[From Bill Powers (2001.11.16.0811 MST)]

[I'm going off-line with this, because this post is a disaster and we have

to decide what to do about it. The"orthodox equations" you present are a

complete sham, and I have to know the extent to which your self-esteem

depends on their validity. If you had known more mathematics and more about

modeling systems you would have seen through the smokescreen, but evidently

you didn't, unless you're holding back on stating your actual opinion of

the orthodox treatment. I deleted a long post when I realized that my

efforts to make sense of the "mathematical" manipulations were futile, and

that to say what I really thought on CSGnet would be a disservice to you.

So basically, I'm starting this post over and sending it directly to you

instead of the net.

Last-minute note. Insead of dwelling overlong on what was wrong with the

orthodox approach you described, I will spend some time showing how to

build up a model systematically starting with valid mathematical forms and

manipulations. You're welcome, of course, to correct basic design features,

but be cautious about messing with the treatment of rates and quantities.

]

Bill Williams (2001.11.16) --

>Orthodox economists have introduced time into

>there static analysis by way of references to the market day, the short

>run and the long run. I would prefer to avoid, because I think this

>approach contains inconsistences to work only with a simultaneous

>equation model so that:

>

> Y/t = C/ + I/t : The time rate of income equals the time rate of

> consumption plus the time rate of Investment.

>

> and

>

> Y/t = C/t + S/t : Substituting time rate of savings

>

>

> A choice must be made whether to treat I/t or S/t as the independent

>variable. I'm choosing to make I/t the independent variable which determines

>S/t.

---------------------------------------------------------------

Let's look at the above two equations.

First, these are not "rate equations". Dividing by t is not how to take a

first time-derivative. What you (they?) should have written is

dY/dt = dC/dt + dI/dt, where the "d"s indicate infinitesimal changes.
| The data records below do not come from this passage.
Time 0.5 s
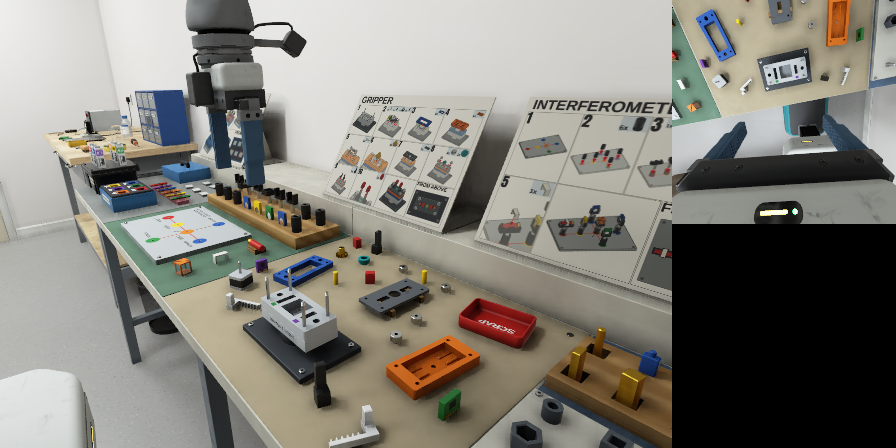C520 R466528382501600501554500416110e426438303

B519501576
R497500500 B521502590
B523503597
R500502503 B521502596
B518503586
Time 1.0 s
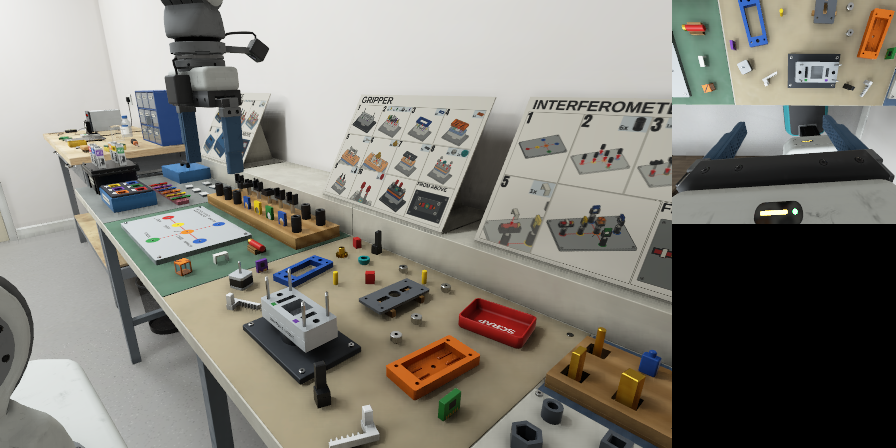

If you say dI/dt = dS/dt, then it follows, as you said, that

dY/dt = dC/dt + dS/dt.

HOWEVER: You've _assumed_ here that the savings rate is equal to the

investment rate. Since you've assumed this, there is no question of

proving that the assertion is true, and what the model that results does

will depend entirely on the truth of the assumption. I'll try to show you

what one of the implications of this assumption is.

If you're going to use this differential-equation notation, then Y, C, and

I would seem to be quantities rather than rates of change. I can see where

this results in confusion, especially for terms such as income, investment

and consumption which seem to be rates in themselves -- perhaps the

"long-term, short-term" confusion to which you refer. How do you determine

the quantity Y so you can measure its change, without seeming to imply a

change in earning rate (i.e., an acceleration)?

I'll get back to this. There are worse problems.

> A choice must be made whether to treat I/t or S/t as the independent

>variable. I'm choosing to make I/t the independent variable which determines

>S/t.

Yes. You're assuming that which ought to be proven, not assumed. But that's

far from the worst problem.

> The relationship betweeen a change in investment and the resulting

>change in income ( the multiplier 'k' ) can be written as :

> k = 1 /( 1 - delta C/t/delta Y/t ) : The change in Investment equals

1 divided by the 1 minus the change in

consumption divided by the change in

income.

>Then delta I/t * k = delta Y/t.

The notation "delta C/t" etc. is meaningless. Where do you start measuring

t -- at the birth of Christ, or the death of the Buddha, or 8:00 this

morning? And is C the total consumption this year, or since I was born? And

to what does the delta apply? Is it

delta- (C/t) or

(Delta-C)/t?

Or could you possible have meant (delta-C) / (delta-t)?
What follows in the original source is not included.